Maximum number of IRLS iterations to perform.

mgcv.tol

The convergence tolerance parameter to use in GCV/UBRE optimization.

mgcv.half

If a step of the GCV/UBRE optimization method leads to a worse GCV/UBRE score, then the step length is halved. This is the number of halvings to try before giving up.

trace

Set this to TRUE to turn on diagnostic output.

rank.tol

The tolerance used to estimate the rank of the fitting problem.

nlm

list of control parameters to pass to nlm if this is used for outer estimation of smoothing parameters (not default). See details.

optim

list of control parameters to pass to optim if this is used for outer estimation of smoothing parameters (not default). See details.

newton

list of control parameters to pass to default Newton optimizer used for outer estimation of log smoothing parameters. See details.

outerPIsteps

The number of performance interation steps used to initialize outer iteration.

idLinksBases

If smooth terms have their smoothing parameters linked via the id mechanism (see s), should they also have the same bases. Set this to FALSE only if you are sure you know what you are doing (you should almost surely set scalePenalty to FALSE as well in this case).

scalePenalty

gamm is somewhat sensitive to the absolute scaling of the penalty matrices of a smooth relative to its model matrix. This option rescales the penalty matrices to accomodate this problem. Probably should be set to FALSE if you are linking smoothing parameters but have set idLinkBases to FALSE.

efs.lspmax

maximum log smoothing parameters to allow under extended Fellner Schall smoothing parameter optimization.

efs.tol

change in REML to count as negligible when testing for EFS convergence. If the step is small and the last 3 steps led to a REML change smaller than this, then stop.

keepData

Should a copy of the original data argument be kept in the gam object? Strict compatibility with class glm would keep it, but it wastes space to do so.

scale.est

How to estimate the scale parameter for exponential family models estimated by outer iteration. See gam.scale.

edge.correct

With RE/ML smoothing parameter selection in gam using the default Newton RE/ML optimizer, it is possible to improve inference at the `completely smooth' edge of the smoothing parameter space, by decreasing smoothing parameters until there is a small increase in the negative RE/ML (e.g. 0.02). Set to TRUE or to a number representing the target increase to use. Only changes the corrected smoothing parameter matrix, Vc.

Details

Outer iteration using newton is controlled by the list newton with the following elements: conv.tol (default 1e-6) is the relative convergence tolerance; maxNstep is the maximum length allowed for an element of the Newton search direction (default 5); maxSstep is the maximum length allowed for an element of the steepest descent direction (only used if Newton fails - default 2); maxHalf is the maximum number of step halvings to permit before giving up (default 30).

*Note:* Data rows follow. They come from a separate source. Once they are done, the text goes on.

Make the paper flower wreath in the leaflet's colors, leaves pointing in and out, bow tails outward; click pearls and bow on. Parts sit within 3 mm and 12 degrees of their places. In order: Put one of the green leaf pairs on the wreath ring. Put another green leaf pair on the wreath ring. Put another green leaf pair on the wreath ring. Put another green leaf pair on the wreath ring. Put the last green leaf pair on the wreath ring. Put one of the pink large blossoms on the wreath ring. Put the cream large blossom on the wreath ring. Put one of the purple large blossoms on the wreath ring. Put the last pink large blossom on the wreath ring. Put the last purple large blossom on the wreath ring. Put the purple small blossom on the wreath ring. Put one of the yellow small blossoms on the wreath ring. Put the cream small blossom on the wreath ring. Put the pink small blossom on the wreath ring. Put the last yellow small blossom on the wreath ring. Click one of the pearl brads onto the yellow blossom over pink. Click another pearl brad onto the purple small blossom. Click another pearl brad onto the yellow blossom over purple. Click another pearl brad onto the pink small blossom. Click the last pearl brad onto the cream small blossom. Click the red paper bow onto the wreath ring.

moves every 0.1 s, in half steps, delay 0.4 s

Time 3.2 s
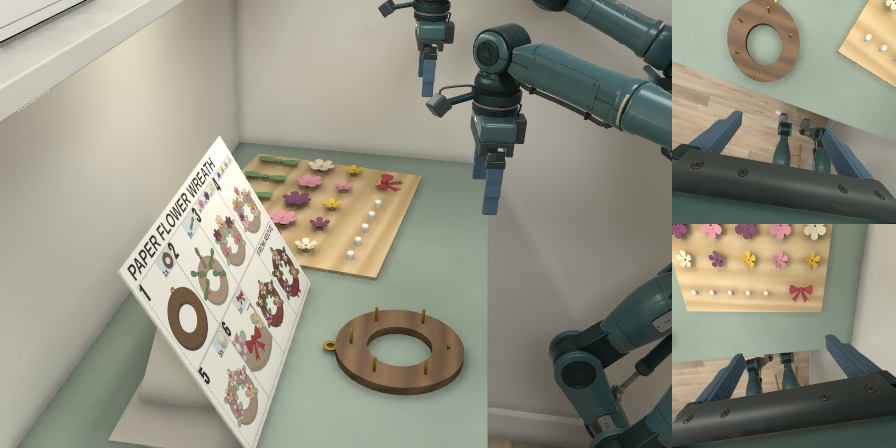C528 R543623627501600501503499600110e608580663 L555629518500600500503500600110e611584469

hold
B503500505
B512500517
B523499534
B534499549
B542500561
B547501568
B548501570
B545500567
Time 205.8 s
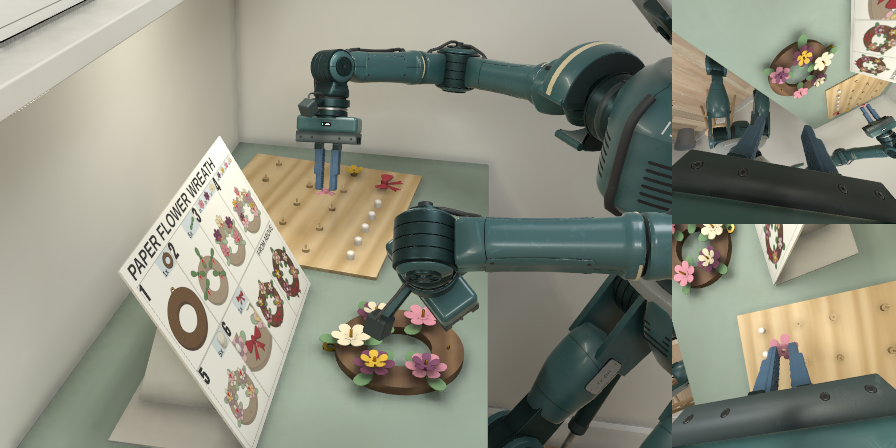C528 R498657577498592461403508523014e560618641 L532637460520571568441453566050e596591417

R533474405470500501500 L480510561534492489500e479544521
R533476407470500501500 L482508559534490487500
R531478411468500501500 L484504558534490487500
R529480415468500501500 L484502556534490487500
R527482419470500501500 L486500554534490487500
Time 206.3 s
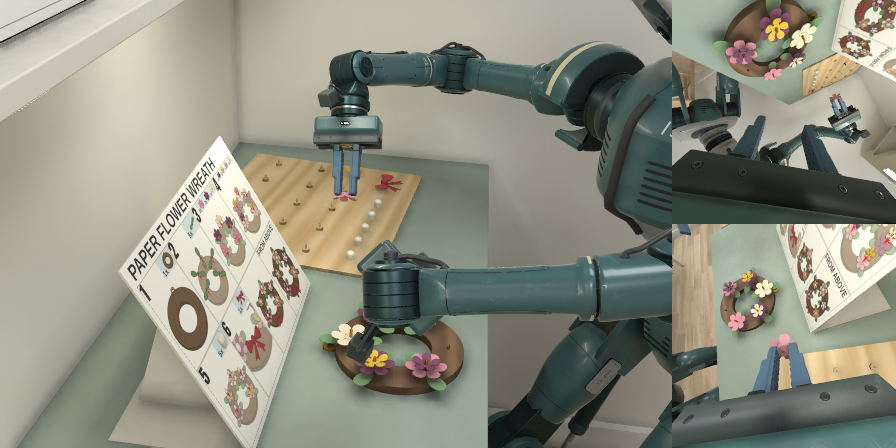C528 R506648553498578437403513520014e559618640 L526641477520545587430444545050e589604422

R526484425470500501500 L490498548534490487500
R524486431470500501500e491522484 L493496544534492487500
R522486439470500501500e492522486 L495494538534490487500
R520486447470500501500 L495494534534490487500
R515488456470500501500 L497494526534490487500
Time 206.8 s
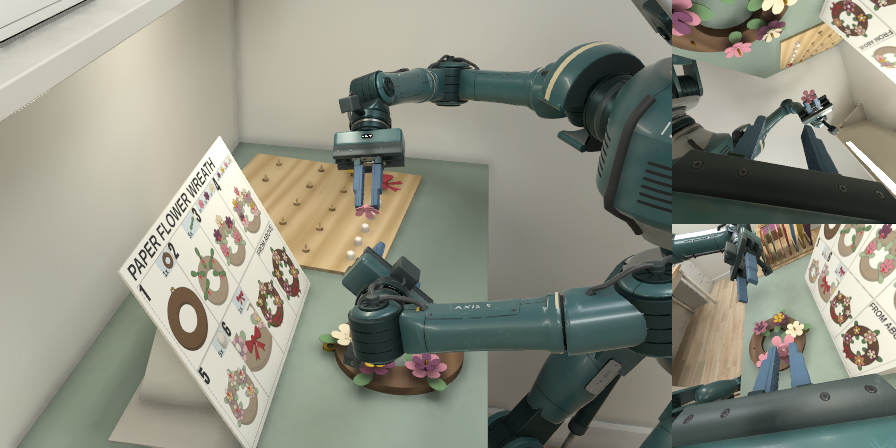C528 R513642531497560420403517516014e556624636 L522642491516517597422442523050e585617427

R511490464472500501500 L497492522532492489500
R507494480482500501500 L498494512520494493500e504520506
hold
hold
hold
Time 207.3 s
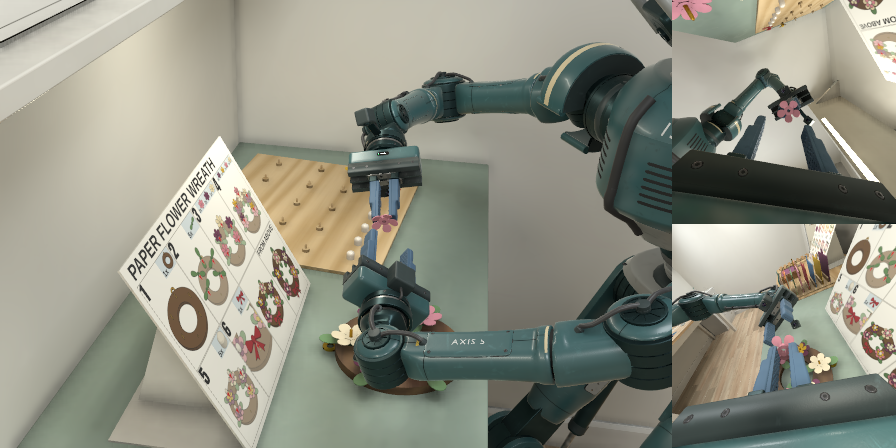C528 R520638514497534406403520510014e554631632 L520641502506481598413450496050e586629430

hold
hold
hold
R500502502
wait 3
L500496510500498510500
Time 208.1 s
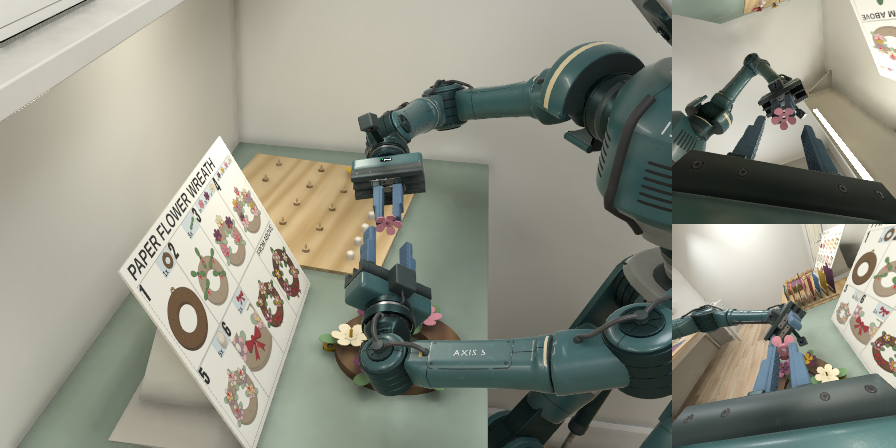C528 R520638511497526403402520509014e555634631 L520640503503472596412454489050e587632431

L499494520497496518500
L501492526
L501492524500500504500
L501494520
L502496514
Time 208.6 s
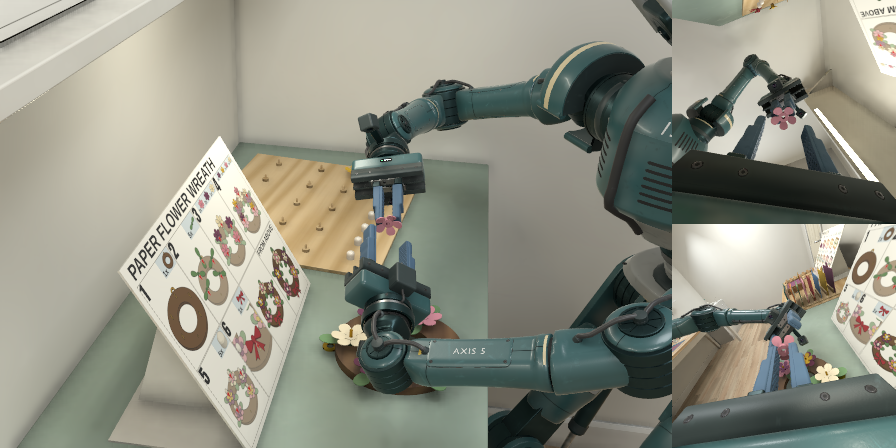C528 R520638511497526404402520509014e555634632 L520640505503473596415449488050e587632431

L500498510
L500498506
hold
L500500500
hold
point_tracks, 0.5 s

If outer iteration using nlm is used for fitting, then the control list nlm stores control arguments for calls to routine nlm. The list has the following named elements: (i) ndigit is the number of significant digits in the GCV/UBRE score - by default this is worked out from epsilon; (ii) gradtol is the tolerance used to judge convergence of the gradient of the GCV/UBRE score to zero - by default set to 10*epsilon; (iii) stepmax is the maximum allowable log smoothing parameter step - defaults to 2; (iv) steptol is the minimum allowable step length - defaults to 1e-4; (v) iterlim is the maximum number of optimization steps allowed - defaults to 200; (vi) check.analyticals indicates whether the built in exact derivative calculations should be checked numerically - defaults to FALSE. Any of these which are not supplied and named in the list are set to their default values.

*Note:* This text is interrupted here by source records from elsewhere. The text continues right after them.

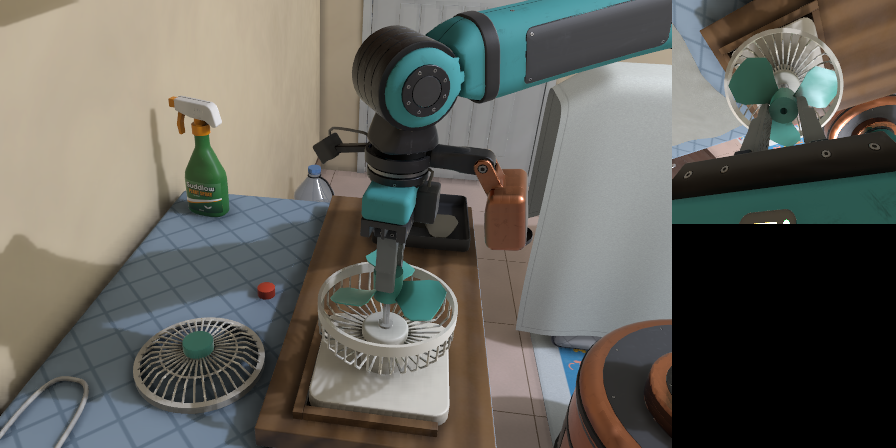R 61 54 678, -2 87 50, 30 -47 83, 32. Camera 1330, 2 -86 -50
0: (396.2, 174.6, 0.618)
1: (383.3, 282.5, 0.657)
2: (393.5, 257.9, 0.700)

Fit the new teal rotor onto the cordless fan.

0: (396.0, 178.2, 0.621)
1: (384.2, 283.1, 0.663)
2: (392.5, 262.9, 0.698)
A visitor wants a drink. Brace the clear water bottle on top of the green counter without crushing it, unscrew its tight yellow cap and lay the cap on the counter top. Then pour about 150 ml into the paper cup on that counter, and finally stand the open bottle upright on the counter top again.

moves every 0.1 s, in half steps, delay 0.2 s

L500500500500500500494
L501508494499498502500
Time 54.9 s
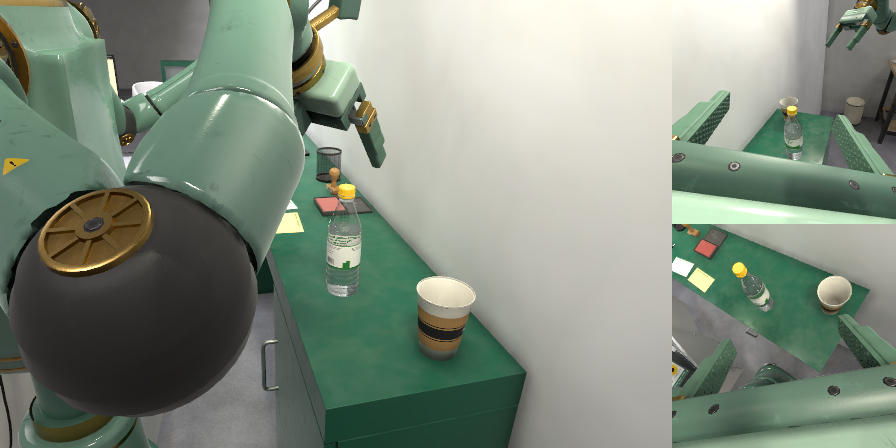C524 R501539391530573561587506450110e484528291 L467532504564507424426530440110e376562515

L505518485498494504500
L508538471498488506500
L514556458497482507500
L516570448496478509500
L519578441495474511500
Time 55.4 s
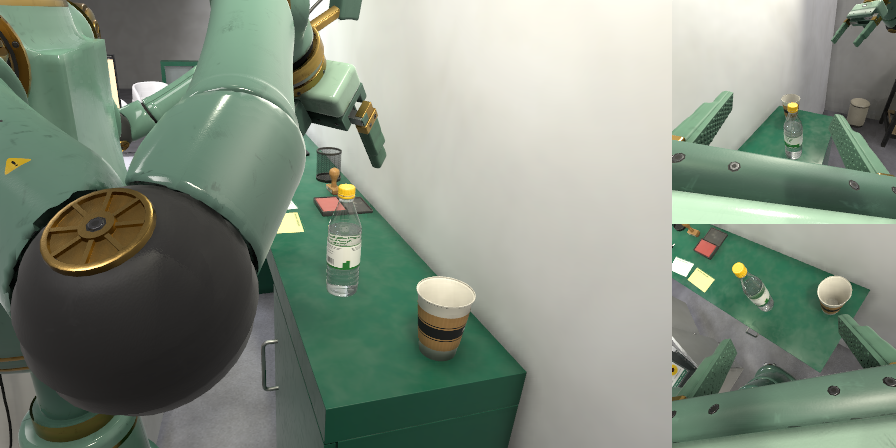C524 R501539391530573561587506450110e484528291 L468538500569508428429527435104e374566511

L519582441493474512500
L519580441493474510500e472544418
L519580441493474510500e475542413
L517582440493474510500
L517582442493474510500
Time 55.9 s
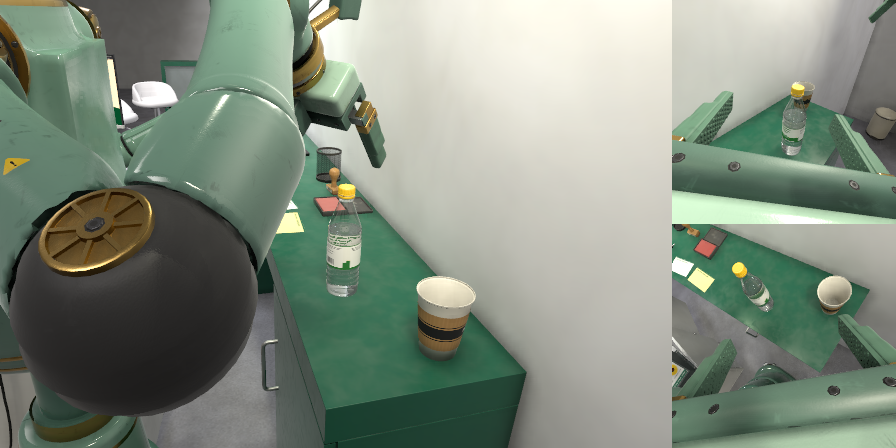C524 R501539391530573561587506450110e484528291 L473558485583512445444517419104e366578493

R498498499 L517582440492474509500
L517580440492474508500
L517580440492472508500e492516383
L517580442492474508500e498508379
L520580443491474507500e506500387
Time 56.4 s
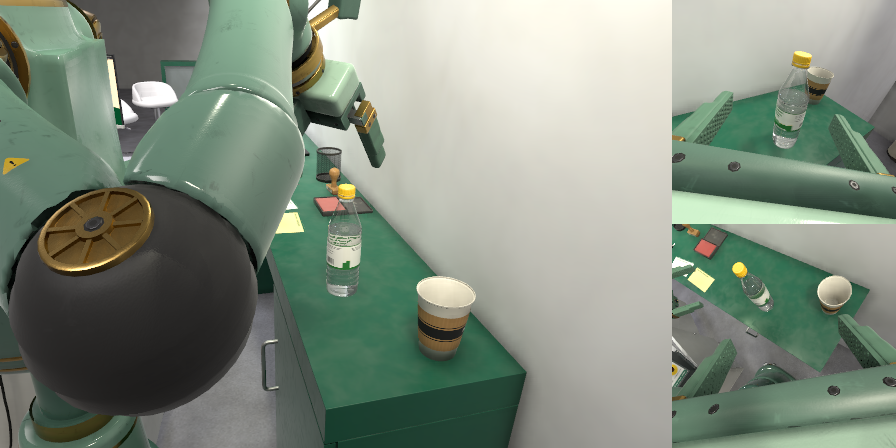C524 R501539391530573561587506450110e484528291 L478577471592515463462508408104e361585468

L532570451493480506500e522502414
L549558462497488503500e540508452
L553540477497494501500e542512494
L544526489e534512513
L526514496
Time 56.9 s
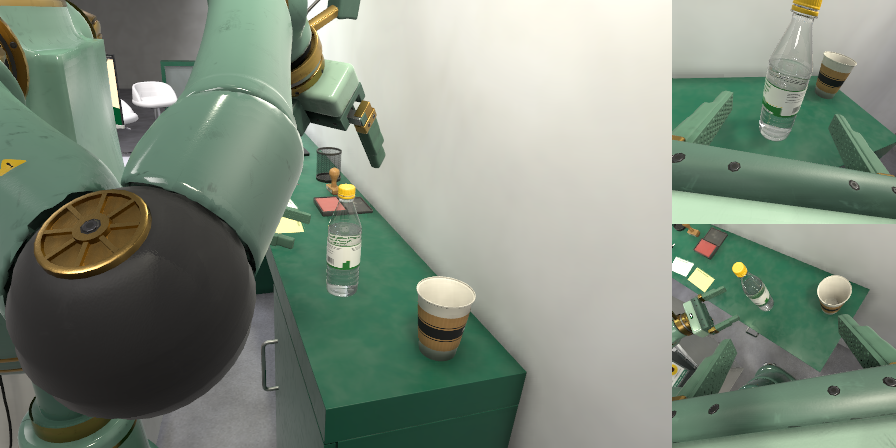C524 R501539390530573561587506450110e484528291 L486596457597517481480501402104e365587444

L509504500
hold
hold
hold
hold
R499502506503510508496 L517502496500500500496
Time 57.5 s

Outer iteration using optim is controlled using list optim, which currently has one element: factr which takes default value 1e7.

References

Wood, S.N. (2011) Fast stable restricted maximum likelihood and marginal likelihood estimation of semiparametric generalized linear models. Journal of the Royal Statistical Society (B) 73(1):3-36

Wood, S.N. (2004) Stable and efficient multiple smoothing parameter estimation for generalized additive models. J. Amer. Statist. Ass.99:673-686.